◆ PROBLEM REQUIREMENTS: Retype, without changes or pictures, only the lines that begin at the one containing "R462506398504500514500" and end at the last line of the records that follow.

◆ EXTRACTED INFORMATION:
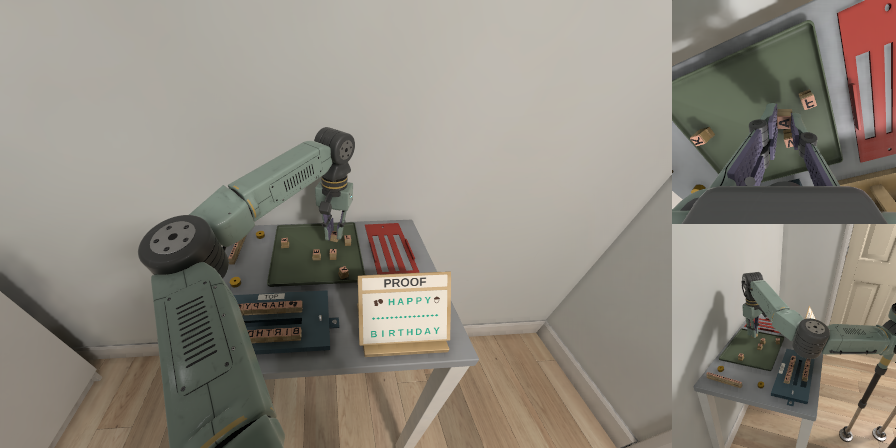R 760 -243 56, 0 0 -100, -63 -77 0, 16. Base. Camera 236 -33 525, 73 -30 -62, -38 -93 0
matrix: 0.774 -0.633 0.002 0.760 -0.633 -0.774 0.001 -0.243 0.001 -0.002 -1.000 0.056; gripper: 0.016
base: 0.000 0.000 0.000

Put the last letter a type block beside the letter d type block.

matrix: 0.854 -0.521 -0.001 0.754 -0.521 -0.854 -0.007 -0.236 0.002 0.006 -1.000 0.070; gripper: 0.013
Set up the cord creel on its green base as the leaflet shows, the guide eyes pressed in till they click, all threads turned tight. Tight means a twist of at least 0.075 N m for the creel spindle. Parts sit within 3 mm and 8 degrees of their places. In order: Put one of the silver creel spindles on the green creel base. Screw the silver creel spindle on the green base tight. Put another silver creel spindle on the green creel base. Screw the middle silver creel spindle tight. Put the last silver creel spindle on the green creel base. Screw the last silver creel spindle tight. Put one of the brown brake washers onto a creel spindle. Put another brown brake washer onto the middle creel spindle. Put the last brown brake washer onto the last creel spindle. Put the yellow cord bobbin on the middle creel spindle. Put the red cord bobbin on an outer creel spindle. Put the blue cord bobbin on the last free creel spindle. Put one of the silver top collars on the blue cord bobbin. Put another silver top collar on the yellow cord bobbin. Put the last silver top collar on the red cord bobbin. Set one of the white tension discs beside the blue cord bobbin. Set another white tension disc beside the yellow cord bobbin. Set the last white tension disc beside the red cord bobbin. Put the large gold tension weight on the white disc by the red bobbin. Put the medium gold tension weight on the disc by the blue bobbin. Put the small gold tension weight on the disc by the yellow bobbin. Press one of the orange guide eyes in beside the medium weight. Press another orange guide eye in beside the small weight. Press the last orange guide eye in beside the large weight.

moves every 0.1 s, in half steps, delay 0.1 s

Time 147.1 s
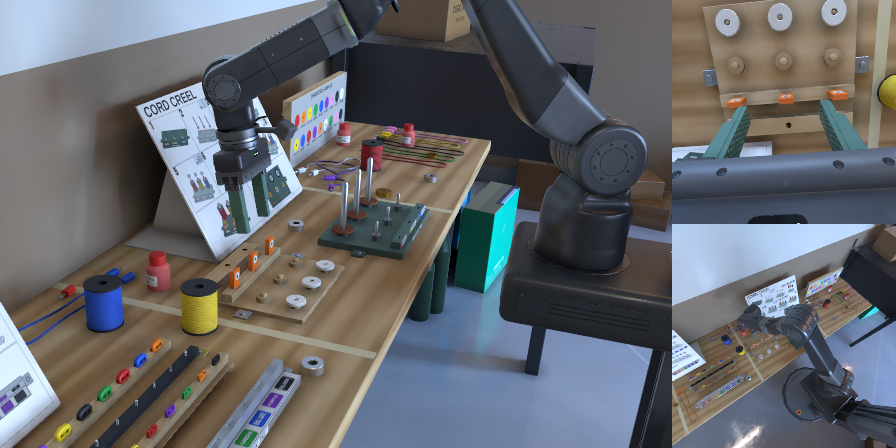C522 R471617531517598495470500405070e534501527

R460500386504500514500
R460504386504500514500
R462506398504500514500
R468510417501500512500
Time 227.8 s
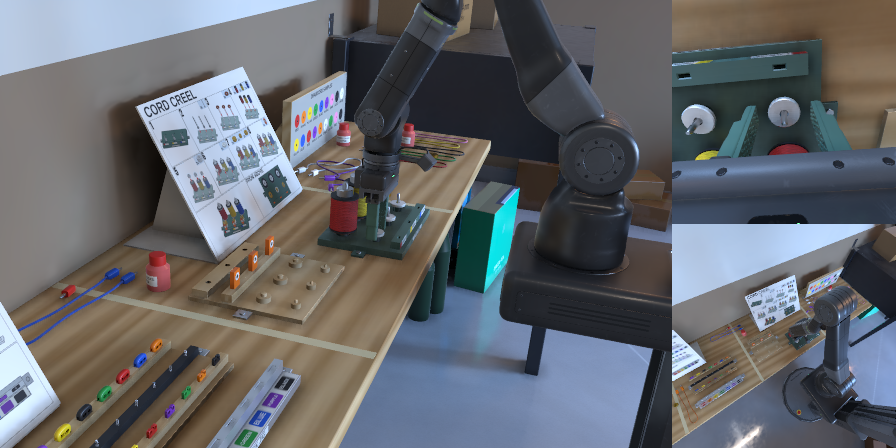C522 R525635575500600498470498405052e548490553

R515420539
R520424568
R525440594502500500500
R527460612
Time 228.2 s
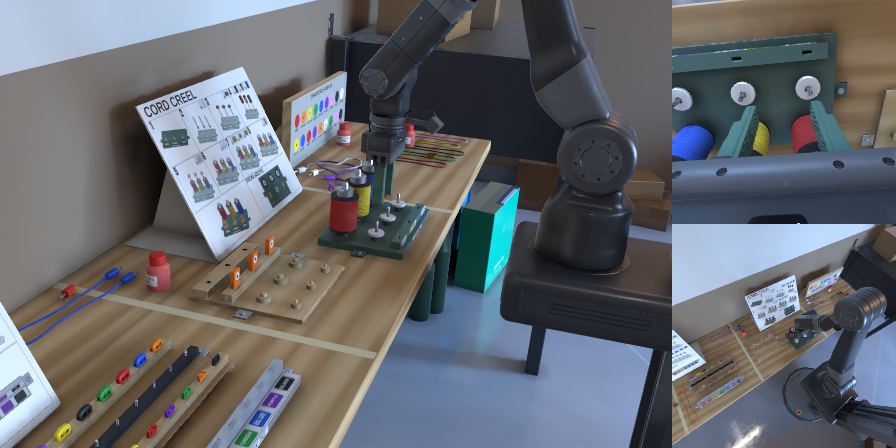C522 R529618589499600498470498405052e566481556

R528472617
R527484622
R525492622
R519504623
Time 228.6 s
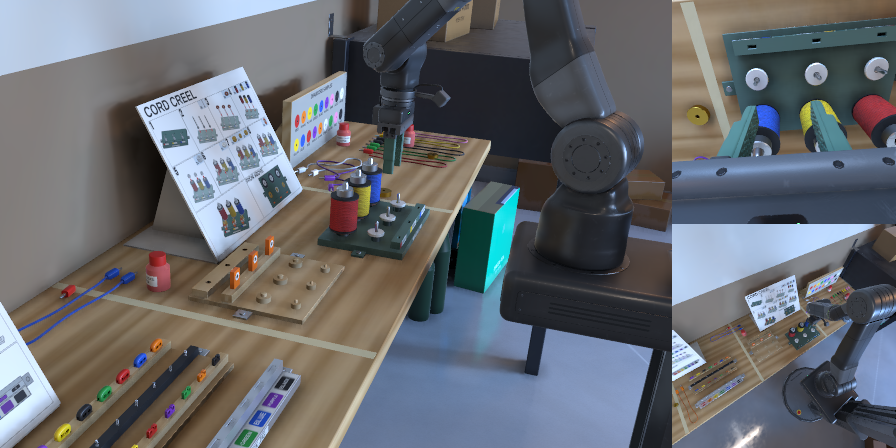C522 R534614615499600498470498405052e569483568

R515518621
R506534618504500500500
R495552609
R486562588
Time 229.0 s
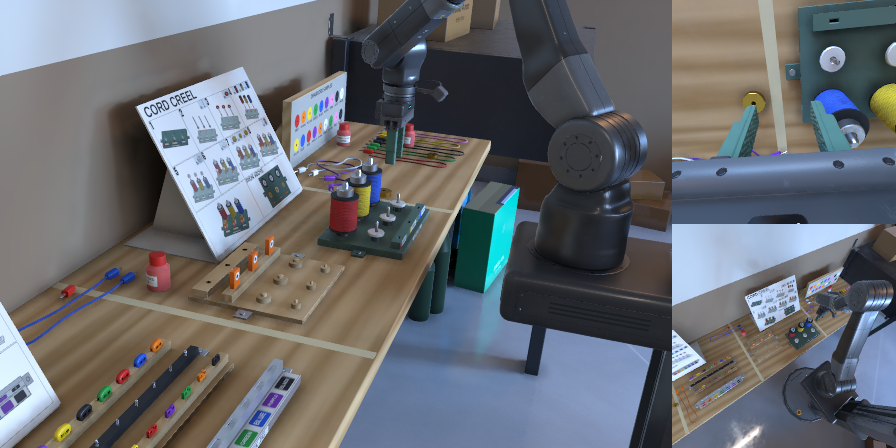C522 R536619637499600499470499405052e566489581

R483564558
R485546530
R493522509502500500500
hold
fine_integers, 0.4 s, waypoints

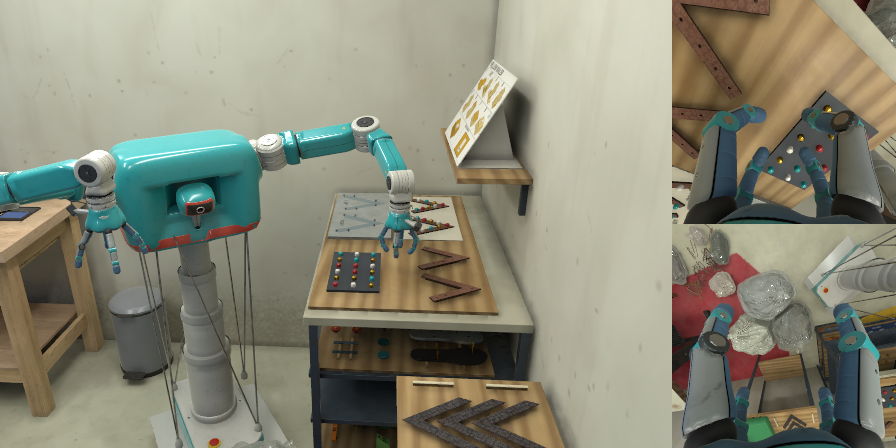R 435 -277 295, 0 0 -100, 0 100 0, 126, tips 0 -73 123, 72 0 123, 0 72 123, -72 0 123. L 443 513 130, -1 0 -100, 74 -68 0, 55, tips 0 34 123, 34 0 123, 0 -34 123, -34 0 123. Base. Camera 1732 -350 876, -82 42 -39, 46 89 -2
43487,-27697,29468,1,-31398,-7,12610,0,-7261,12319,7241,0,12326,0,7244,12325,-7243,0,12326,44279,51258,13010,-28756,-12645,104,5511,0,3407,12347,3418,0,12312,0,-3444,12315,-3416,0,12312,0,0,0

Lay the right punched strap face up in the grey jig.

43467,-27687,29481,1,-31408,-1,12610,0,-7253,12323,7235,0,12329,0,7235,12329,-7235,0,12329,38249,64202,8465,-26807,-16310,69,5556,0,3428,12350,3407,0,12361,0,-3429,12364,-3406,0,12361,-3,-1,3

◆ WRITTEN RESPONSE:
R462506398504500514500
R468510417501500512500
Time 227.8 s
C522 R525635575500600498470498405052e548490553

R515420539
R520424568
R525440594502500500500
R527460612
Time 228.2 s
C522 R529618589499600498470498405052e566481556

R528472617
R527484622
R525492622
R519504623
Time 228.6 s
C522 R534614615499600498470498405052e569483568

R515518621
R506534618504500500500
R495552609
R486562588
Time 229.0 s
C522 R536619637499600499470499405052e566489581

R483564558
R485546530
R493522509502500500500
hold
fine_integers, 0.4 s, waypoints

R 435 -277 295, 0 0 -100, 0 100 0, 126, tips 0 -73 123, 72 0 123, 0 72 123, -72 0 123. L 443 513 130, -1 0 -100, 74 -68 0, 55, tips 0 34 123, 34 0 123, 0 -34 123, -34 0 123. Base. Camera 1732 -350 876, -82 42 -39, 46 89 -2
43487,-27697,29468,1,-31398,-7,12610,0,-7261,12319,7241,0,12326,0,7244,12325,-7243,0,12326,44279,51258,13010,-28756,-12645,104,5511,0,3407,12347,3418,0,12312,0,-3444,12315,-3416,0,12312,0,0,0

Lay the right punched strap face up in the grey jig.

43467,-27687,29481,1,-31408,-1,12610,0,-7253,12323,7235,0,12329,0,7235,12329,-7235,0,12329,38249,64202,8465,-26807,-16310,69,5556,0,3428,12350,3407,0,12361,0,-3429,12364,-3406,0,12361,-3,-1,3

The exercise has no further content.